CC BY-NC-ND 4.0 · Journal of Gastrointestinal and Abdominal Radiology
DOI: 10.1055/s-0042-1742679
Case Report

Large Solid Pseudopapillary Tumor Pancreas with Extensive Splenoportal Thrombosis and Malignant Transformation—A Rare Entity

Thara Pratap
1   Department of Radiology, VPS Lakeshore Hospital, Kochi, Kerala, India
,
Dhanya Jacob
1   Department of Radiology, VPS Lakeshore Hospital, Kochi, Kerala, India
,
Abhishek Yadav
2   Comprehensive Liver Care Institute, VPS Lakeshore Hospital, Kochi, Kerala, India
,
Muhammed Jasim Abdul Jalal
3   Department of Internal Medicine and Rheumatology, VPS Lakeshore Hospital, Kochi, Kerala, India
,
Iona Leekha Mathew
4   Department of Pathology, VPS Lakeshore Hospital, Kochi, Kerala, India
› Author Affiliations
Funding None.
 

Abstract

Solid pseudopapillary tumor (SPT) is an uncommon low-grade malignant cystic exocrine neoplasm of the pancreas that typically affects young women.

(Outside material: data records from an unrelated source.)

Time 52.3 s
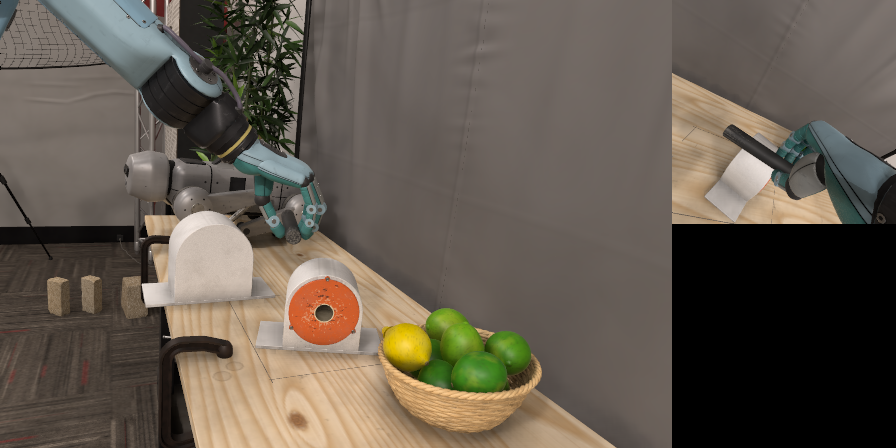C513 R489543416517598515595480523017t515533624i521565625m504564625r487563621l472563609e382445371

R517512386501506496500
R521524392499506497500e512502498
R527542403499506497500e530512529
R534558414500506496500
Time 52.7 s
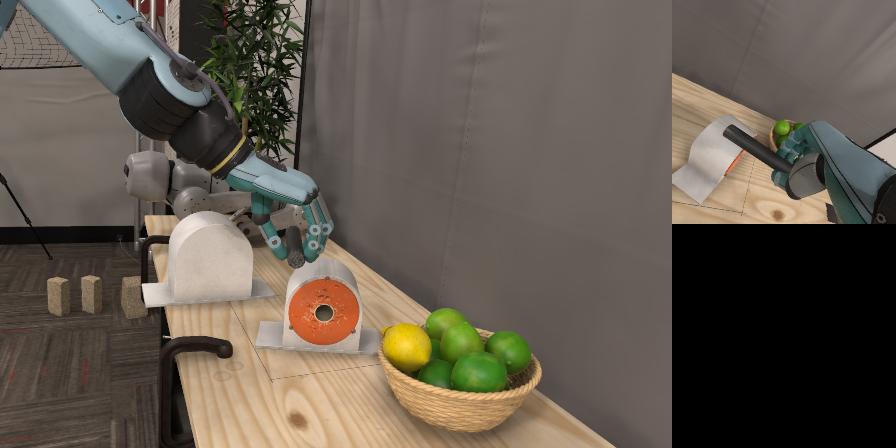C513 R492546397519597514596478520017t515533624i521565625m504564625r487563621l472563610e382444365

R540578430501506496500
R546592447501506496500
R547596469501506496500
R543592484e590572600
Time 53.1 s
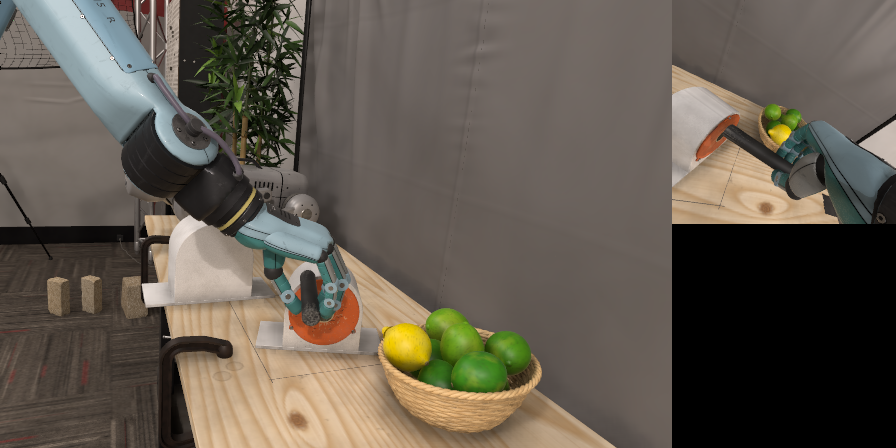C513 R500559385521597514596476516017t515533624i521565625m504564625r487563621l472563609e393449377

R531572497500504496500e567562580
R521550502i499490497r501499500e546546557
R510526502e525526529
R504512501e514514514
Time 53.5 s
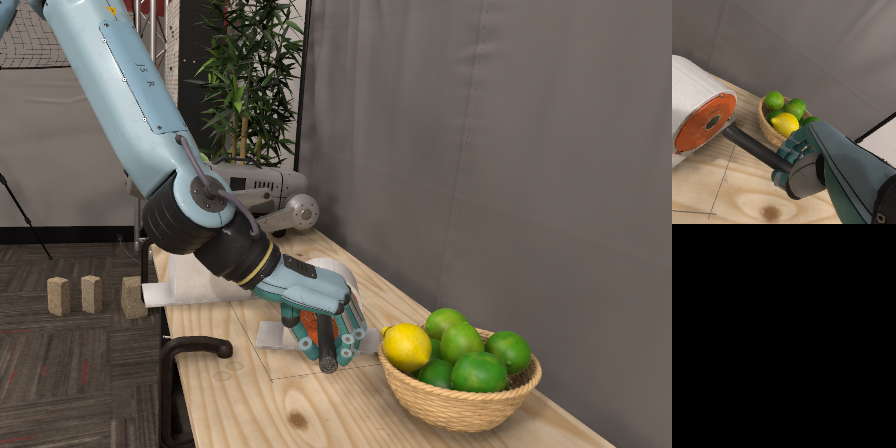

The tumor has an excellent prognosis after surgical resection. Vascular involvement is usually not seen at presentation. Local recurrence and metastasis are also rare. Herein, we present a case of large, locally advanced SPT in a young female with splenoportal extension and malignant transformation.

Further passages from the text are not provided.